AbstractTximeta performs numerous annotation and metadata gathering tasks on behalf of users during the import of transcript quantifications from Salmon or alevin into R/Bioconductor. Metadata and transcript ranges are added automatically, facilitating genomic analyses and assisting in computational reproducibility.
tximeta package (Love et al. 2020) extends the
tximport package (Soneson, Love, and Robinson 2015) for import of transcript-level quantification data into R/Bioconductor. It automatically adds annotation metadata when the RNA-seq data has been quantified with Salmon (Patro et al. 2017) or for scRNA-seq data quantified with alevin (Srivastava et al. 2019). To our knowledge,
tximeta is the only package for RNA-seq data import that can automatically identify and attach transcriptome metadata based on the unique sequence of the reference transcripts.
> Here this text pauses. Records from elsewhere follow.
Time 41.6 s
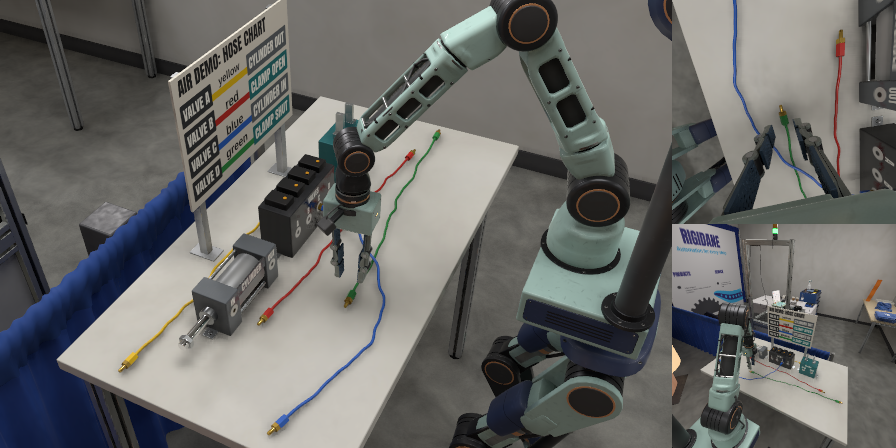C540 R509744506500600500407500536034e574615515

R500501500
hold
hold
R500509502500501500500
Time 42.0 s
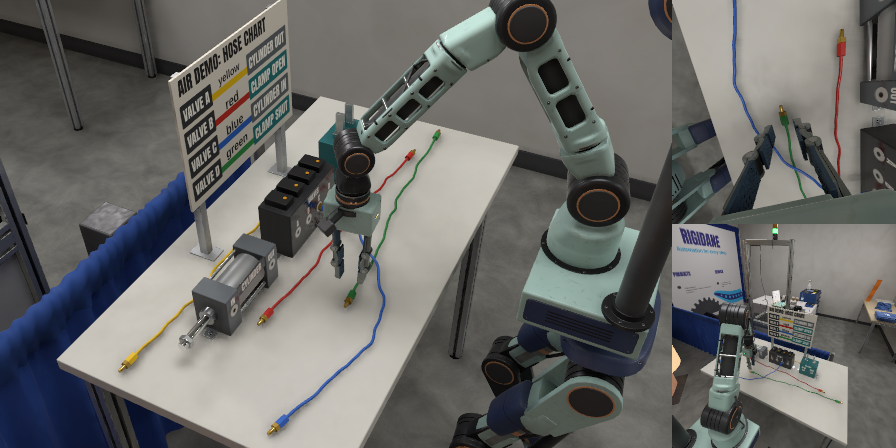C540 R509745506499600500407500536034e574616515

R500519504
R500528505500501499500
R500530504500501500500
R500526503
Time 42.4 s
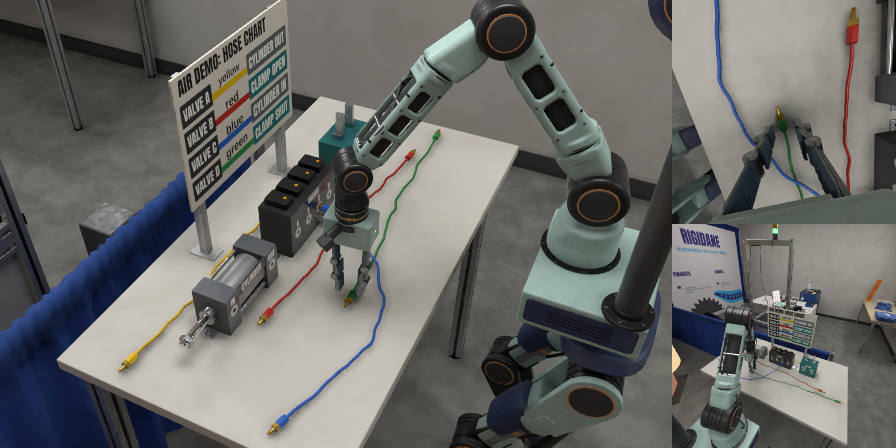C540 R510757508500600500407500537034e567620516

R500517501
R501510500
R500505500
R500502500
For more details on these packages – including the motivation for
tximeta and description of similar work – consult the References below.
tximeta requires that the entire output directory of Salmon / alevin is present and unmodified in order to identify the provenance of the reference transcripts. In general, it’s a good idea to not modify or re-arrange the output directory of bioinformatic software as other downstream software rely on and assume a consistent directory structure. For sharing multiple samples, one can use, for example,
tar -czf to bundle up a set of Salmon output directories, or to bundle one alevin output directory. For tips on using
tximeta with other quantifiers see the other quantifiers section below.